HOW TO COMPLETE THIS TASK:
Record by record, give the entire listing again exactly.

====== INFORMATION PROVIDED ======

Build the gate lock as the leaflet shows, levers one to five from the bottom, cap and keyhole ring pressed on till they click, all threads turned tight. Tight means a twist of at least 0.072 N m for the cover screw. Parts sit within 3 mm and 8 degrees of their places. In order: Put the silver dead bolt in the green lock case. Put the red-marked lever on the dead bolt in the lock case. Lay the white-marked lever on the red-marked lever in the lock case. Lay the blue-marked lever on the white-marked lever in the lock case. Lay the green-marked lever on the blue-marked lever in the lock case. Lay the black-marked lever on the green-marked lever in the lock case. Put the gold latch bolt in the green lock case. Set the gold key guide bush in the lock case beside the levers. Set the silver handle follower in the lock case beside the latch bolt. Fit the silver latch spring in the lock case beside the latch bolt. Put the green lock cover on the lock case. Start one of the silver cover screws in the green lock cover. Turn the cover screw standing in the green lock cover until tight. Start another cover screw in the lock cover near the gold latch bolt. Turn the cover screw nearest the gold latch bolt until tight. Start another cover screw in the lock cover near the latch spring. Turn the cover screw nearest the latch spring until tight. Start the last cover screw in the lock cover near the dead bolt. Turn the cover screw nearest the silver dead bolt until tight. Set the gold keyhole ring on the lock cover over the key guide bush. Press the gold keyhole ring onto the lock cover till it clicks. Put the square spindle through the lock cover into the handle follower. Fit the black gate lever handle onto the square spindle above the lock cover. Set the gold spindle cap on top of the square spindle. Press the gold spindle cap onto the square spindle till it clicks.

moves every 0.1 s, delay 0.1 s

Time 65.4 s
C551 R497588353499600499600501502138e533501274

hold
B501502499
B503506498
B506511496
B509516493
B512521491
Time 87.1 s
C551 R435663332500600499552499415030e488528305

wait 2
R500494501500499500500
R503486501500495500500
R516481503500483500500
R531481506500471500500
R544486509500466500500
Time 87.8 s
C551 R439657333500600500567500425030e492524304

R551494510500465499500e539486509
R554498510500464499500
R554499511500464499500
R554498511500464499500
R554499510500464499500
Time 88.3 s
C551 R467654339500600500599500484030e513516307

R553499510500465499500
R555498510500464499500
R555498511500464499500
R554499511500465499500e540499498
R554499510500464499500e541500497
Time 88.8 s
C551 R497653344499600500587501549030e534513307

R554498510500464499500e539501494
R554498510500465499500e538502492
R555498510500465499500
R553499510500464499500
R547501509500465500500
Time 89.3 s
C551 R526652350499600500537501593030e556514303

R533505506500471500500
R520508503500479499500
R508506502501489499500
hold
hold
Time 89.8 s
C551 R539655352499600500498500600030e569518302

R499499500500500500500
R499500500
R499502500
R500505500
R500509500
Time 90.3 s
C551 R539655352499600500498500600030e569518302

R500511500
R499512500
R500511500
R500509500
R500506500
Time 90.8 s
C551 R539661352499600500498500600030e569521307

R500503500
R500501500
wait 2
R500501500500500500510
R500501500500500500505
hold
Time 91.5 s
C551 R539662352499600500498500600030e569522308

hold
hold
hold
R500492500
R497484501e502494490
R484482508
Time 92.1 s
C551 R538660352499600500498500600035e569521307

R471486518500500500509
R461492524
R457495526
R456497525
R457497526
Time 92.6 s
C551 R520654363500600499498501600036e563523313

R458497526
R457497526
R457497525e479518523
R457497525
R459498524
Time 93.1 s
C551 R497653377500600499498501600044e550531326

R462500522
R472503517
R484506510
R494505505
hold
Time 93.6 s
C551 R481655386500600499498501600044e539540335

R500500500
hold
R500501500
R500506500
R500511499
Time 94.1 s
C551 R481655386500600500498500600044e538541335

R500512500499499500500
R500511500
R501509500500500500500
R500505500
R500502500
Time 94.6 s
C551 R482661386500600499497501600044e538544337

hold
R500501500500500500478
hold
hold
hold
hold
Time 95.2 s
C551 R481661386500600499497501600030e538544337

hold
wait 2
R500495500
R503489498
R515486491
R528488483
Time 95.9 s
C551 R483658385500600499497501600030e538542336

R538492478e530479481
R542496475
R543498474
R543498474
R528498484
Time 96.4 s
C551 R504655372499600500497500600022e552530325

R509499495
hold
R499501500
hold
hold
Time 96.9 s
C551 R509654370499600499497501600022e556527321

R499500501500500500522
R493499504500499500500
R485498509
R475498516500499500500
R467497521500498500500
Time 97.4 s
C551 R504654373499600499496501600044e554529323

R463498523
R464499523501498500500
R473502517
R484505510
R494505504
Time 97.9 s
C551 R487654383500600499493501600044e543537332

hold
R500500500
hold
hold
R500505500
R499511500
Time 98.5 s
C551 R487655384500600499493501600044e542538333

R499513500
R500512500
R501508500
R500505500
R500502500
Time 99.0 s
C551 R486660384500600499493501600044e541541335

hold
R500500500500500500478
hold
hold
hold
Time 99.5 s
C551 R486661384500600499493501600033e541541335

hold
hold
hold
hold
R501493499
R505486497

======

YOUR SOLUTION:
Build the gate lock as the leaflet shows, levers one to five from the bottom, cap and keyhole ring pressed on till they click, all threads turned tight. Tight means a twist of at least 0.072 N m for the cover screw. Parts sit within 3 mm and 8 degrees of their places. In order: Put the silver dead bolt in the green lock case. Put the red-marked lever on the dead bolt in the lock case. Lay the white-marked lever on the red-marked lever in the lock case. Lay the blue-marked lever on the white-marked lever in the lock case. Lay the green-marked lever on the blue-marked lever in the lock case. Lay the black-marked lever on the green-marked lever in the lock case. Put the gold latch bolt in the green lock case. Set the gold key guide bush in the lock case beside the levers. Set the silver handle follower in the lock case beside the latch bolt. Fit the silver latch spring in the lock case beside the latch bolt. Put the green lock cover on the lock case. Start one of the silver cover screws in the green lock cover. Turn the cover screw standing in the green lock cover until tight. Start another cover screw in the lock cover near the gold latch bolt. Turn the cover screw nearest the gold latch bolt until tight. Start another cover screw in the lock cover near the latch spring. Turn the cover screw nearest the latch spring until tight. Start the last cover screw in the lock cover near the dead bolt. Turn the cover screw nearest the silver dead bolt until tight. Set the gold keyhole ring on the lock cover over the key guide bush. Press the gold keyhole ring onto the lock cover till it clicks. Put the square spindle through the lock cover into the handle follower. Fit the black gate lever handle onto the square spindle above the lock cover. Set the gold spindle cap on top of the square spindle. Press the gold spindle cap onto the square spindle till it clicks.

moves every 0.1 s, delay 0.1 s

Time 65.4 s
C551 R497588353499600499600501502138e533501274

hold
B501502499
B503506498
B506511496
B509516493
B512521491
Time 87.1 s
C551 R435663332500600499552499415030e488528305

wait 2
R500494501500499500500
R503486501500495500500
R516481503500483500500
R531481506500471500500
R544486509500466500500
Time 87.8 s
C551 R439657333500600500567500425030e492524304

R551494510500465499500e539486509
R554498510500464499500
R554499511500464499500
R554498511500464499500
R554499510500464499500
Time 88.3 s
C551 R467654339500600500599500484030e513516307

R553499510500465499500
R555498510500464499500
R555498511500464499500
R554499511500465499500e540499498
R554499510500464499500e541500497
Time 88.8 s
C551 R497653344499600500587501549030e534513307

R554498510500464499500e539501494
R554498510500465499500e538502492
R555498510500465499500
R553499510500464499500
R547501509500465500500
Time 89.3 s
C551 R526652350499600500537501593030e556514303

R533505506500471500500
R520508503500479499500
R508506502501489499500
hold
hold
Time 89.8 s
C551 R539655352499600500498500600030e569518302

R499499500500500500500
R499500500
R499502500
R500505500
R500509500
Time 90.3 s
C551 R539655352499600500498500600030e569518302

R500511500
R499512500
R500511500
R500509500
R500506500
Time 90.8 s
C551 R539661352499600500498500600030e569521307

R500503500
R500501500
wait 2
R500501500500500500510
R500501500500500500505
hold
Time 91.5 s
C551 R539662352499600500498500600030e569522308

hold
hold
hold
R500492500
R497484501e502494490
R484482508
Time 92.1 s
C551 R538660352499600500498500600035e569521307

R471486518500500500509
R461492524
R457495526
R456497525
R457497526
Time 92.6 s
C551 R520654363500600499498501600036e563523313

R458497526
R457497526
R457497525e479518523
R457497525
R459498524
Time 93.1 s
C551 R497653377500600499498501600044e550531326

R462500522
R472503517
R484506510
R494505505
hold
Time 93.6 s
C551 R481655386500600499498501600044e539540335

R500500500
hold
R500501500
R500506500
R500511499
Time 94.1 s
C551 R481655386500600500498500600044e538541335

R500512500499499500500
R500511500
R501509500500500500500
R500505500
R500502500
Time 94.6 s
C551 R482661386500600499497501600044e538544337

hold
R500501500500500500478
hold
hold
hold
hold
Time 95.2 s
C551 R481661386500600499497501600030e538544337

hold
wait 2
R500495500
R503489498
R515486491
R528488483
Time 95.9 s
C551 R483658385500600499497501600030e538542336

R538492478e530479481
R542496475
R543498474
R543498474
R528498484
Time 96.4 s
C551 R504655372499600500497500600022e552530325

R509499495
hold
R499501500
hold
hold
Time 96.9 s
C551 R509654370499600499497501600022e556527321

R499500501500500500522
R493499504500499500500
R485498509
R475498516500499500500
R467497521500498500500
Time 97.4 s
C551 R504654373499600499496501600044e554529323

R463498523
R464499523501498500500
R473502517
R484505510
R494505504
Time 97.9 s
C551 R487654383500600499493501600044e543537332

hold
R500500500
hold
hold
R500505500
R499511500
Time 98.5 s
C551 R487655384500600499493501600044e542538333

R499513500
R500512500
R501508500
R500505500
R500502500
Time 99.0 s
C551 R486660384500600499493501600044e541541335

hold
R500500500500500500478
hold
hold
hold
Time 99.5 s
C551 R486661384500600499493501600033e541541335

hold
hold
hold
hold
R501493499
R505486497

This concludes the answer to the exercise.